Cugna having finished his business at Melinda, now (sailed north). He steered next for Brava...Having anchored in this port, he immediately sent Leonel Coutign (on a long boat) to wait on the heads of this place...Cugna, having discovered this artifice, resolved immediately to assault the city...He drew up his men on the shore, and formed them into two lines: the first which consisted of 900 men, he gave to Alphonso Albuquerque and he himself headed the second, in which there were 600 soldiers. In the city there was a garrison of 4000 men; of these 2000 immediately sallied forth...The conflict was severe, but the Portuguese charged the enemy with so much fury...The fight was continued with the utmost fury on both fides, till Cugna came up, whose approach struck such a damp into the enemy, that they fled with the greatest precipitation...
— Osório, 1752

===Flight===
The narratives concerning the flight from Mbwaa, more so those that deal with the immediate escape also bear remarkable similarity to Osório's account.

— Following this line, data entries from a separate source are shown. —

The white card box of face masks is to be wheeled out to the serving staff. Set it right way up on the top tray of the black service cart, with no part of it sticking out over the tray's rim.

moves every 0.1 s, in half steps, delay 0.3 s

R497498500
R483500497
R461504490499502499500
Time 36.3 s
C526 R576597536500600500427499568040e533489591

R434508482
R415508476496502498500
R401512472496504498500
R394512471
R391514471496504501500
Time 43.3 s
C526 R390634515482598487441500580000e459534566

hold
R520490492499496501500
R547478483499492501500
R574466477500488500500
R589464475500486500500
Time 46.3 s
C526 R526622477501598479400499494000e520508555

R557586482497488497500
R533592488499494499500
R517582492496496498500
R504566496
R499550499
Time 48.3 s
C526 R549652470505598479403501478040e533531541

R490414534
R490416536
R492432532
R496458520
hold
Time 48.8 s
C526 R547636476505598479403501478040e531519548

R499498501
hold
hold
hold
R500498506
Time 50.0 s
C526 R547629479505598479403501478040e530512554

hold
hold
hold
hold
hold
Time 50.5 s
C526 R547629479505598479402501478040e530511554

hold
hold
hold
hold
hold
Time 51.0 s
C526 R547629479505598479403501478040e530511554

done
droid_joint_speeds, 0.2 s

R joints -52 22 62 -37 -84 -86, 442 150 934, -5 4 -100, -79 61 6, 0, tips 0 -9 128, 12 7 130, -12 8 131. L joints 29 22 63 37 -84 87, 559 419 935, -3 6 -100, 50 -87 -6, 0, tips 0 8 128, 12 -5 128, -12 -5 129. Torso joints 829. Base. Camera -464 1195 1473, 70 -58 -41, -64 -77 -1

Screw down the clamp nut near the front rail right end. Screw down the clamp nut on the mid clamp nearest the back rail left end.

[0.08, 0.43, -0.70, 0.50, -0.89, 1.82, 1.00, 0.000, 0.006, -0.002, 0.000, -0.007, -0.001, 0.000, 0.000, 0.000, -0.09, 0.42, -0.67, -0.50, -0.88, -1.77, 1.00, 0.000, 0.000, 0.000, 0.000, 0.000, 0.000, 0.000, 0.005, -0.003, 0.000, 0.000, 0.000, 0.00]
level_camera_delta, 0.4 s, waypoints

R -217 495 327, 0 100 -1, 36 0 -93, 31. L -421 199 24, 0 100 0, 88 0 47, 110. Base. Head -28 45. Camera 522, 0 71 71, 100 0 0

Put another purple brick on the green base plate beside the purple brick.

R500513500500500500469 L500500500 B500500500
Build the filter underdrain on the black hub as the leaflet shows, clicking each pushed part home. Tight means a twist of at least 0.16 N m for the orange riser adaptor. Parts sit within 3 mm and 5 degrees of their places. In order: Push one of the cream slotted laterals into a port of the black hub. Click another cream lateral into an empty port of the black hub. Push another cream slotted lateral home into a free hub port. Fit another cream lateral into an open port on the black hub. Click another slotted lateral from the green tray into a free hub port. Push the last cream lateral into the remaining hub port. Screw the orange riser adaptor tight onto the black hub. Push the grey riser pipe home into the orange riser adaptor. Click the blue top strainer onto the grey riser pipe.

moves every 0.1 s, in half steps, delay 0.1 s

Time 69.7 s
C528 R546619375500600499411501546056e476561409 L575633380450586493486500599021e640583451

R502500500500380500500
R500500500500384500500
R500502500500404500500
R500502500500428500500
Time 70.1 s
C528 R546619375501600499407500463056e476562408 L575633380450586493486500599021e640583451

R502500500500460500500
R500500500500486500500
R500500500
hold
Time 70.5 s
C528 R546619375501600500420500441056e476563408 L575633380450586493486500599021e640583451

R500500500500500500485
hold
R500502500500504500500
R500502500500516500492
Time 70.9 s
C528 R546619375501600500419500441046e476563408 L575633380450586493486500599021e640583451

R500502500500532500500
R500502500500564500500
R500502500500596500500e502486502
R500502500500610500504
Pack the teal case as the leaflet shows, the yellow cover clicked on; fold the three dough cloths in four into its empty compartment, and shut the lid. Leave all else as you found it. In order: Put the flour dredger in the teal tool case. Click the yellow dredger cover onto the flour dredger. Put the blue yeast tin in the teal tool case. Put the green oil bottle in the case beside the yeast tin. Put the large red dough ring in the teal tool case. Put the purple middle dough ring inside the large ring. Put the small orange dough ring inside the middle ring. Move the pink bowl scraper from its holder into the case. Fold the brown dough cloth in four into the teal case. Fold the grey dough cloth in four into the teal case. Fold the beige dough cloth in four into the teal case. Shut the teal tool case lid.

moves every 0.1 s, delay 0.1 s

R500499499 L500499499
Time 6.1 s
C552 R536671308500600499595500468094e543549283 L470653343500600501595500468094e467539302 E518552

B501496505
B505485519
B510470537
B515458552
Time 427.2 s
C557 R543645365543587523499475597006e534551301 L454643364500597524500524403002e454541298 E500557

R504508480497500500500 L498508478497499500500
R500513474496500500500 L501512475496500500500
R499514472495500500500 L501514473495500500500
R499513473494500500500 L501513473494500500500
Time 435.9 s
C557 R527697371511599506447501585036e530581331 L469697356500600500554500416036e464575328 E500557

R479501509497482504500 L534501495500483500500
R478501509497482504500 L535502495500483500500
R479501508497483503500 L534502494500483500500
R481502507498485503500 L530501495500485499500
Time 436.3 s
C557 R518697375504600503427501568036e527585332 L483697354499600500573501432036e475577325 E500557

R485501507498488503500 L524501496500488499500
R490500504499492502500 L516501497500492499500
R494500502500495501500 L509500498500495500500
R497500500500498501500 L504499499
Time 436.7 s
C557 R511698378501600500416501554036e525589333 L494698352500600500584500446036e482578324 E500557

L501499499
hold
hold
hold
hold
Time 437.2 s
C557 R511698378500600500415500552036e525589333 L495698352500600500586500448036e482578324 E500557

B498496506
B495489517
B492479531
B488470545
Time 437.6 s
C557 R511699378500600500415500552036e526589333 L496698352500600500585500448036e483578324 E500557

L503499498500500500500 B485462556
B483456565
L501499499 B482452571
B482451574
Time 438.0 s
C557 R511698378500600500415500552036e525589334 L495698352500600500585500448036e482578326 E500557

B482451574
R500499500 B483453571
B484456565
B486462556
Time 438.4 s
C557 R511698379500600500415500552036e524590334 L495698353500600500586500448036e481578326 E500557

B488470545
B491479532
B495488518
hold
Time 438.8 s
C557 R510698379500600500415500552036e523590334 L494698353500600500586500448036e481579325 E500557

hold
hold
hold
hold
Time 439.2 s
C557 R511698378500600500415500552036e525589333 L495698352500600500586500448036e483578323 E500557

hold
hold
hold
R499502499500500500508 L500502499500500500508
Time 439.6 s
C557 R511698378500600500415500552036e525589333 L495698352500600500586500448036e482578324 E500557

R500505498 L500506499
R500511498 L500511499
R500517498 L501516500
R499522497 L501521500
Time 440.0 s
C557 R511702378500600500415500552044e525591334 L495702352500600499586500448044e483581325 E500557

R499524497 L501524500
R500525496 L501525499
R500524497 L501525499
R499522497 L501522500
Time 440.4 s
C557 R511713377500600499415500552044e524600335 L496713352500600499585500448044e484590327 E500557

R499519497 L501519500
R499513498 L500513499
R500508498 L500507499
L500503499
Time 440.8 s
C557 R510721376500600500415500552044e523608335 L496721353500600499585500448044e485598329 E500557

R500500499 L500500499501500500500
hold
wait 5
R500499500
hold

...elaborate plans were made for the flight. Specific clans were designated to carry and protect certain objects while on the march. The yam, for example, was carried by the clan now known as Abwekana (gikana: yam stem)... When night fell, every dwelling in the village was set afire, thereby providing the great glow in the sky...The warrior band set out immediately afterward, leaving by the light of the moon.
— Fadiman, 1994

Fadiman's understanding of the narratives he took lead him to state that in his estimation, "...The Nguo Ntuni may originally have come merely to plunder, perhaps attracted by the occasional tusks the islanders brought to trade.". here too, the Meru narratives and Fadiman's understanding of them find exceptional congruence in Osório's narrative;

The city being plundered, vast booty was carried aboard the ships... The Portuguese lost about fifty of their men, and several were dangerously wounded; eighteen more perished in the long boat, which through insatiable avarice they had loaded so immoderately...The city being plundered, Cugna ordered it to be fired, and thus it was reduced to ashes, the enemy at a little distance beholding this dismal spectacle...
— Osório, 1752

===Murutu traditions===
There are narratives that give a picture of an invasion, as opposed to a single instance conflict. In these accounts, the residents did not immediately leave. Rather they refer to invaders who wore a single, red cloth, tied around the waist and at the shoulder, and bound another around their heads. Each carried a short sword of the scimitar type, of which the blade curved backwards and only the outer edge was honed. These narratives tend to portray a period of submission to the new rulers before which the islanders grew hostile, refusing to herd flocks and till fields as commanded. All these are congruent with present understanding of Shungwaya traditions.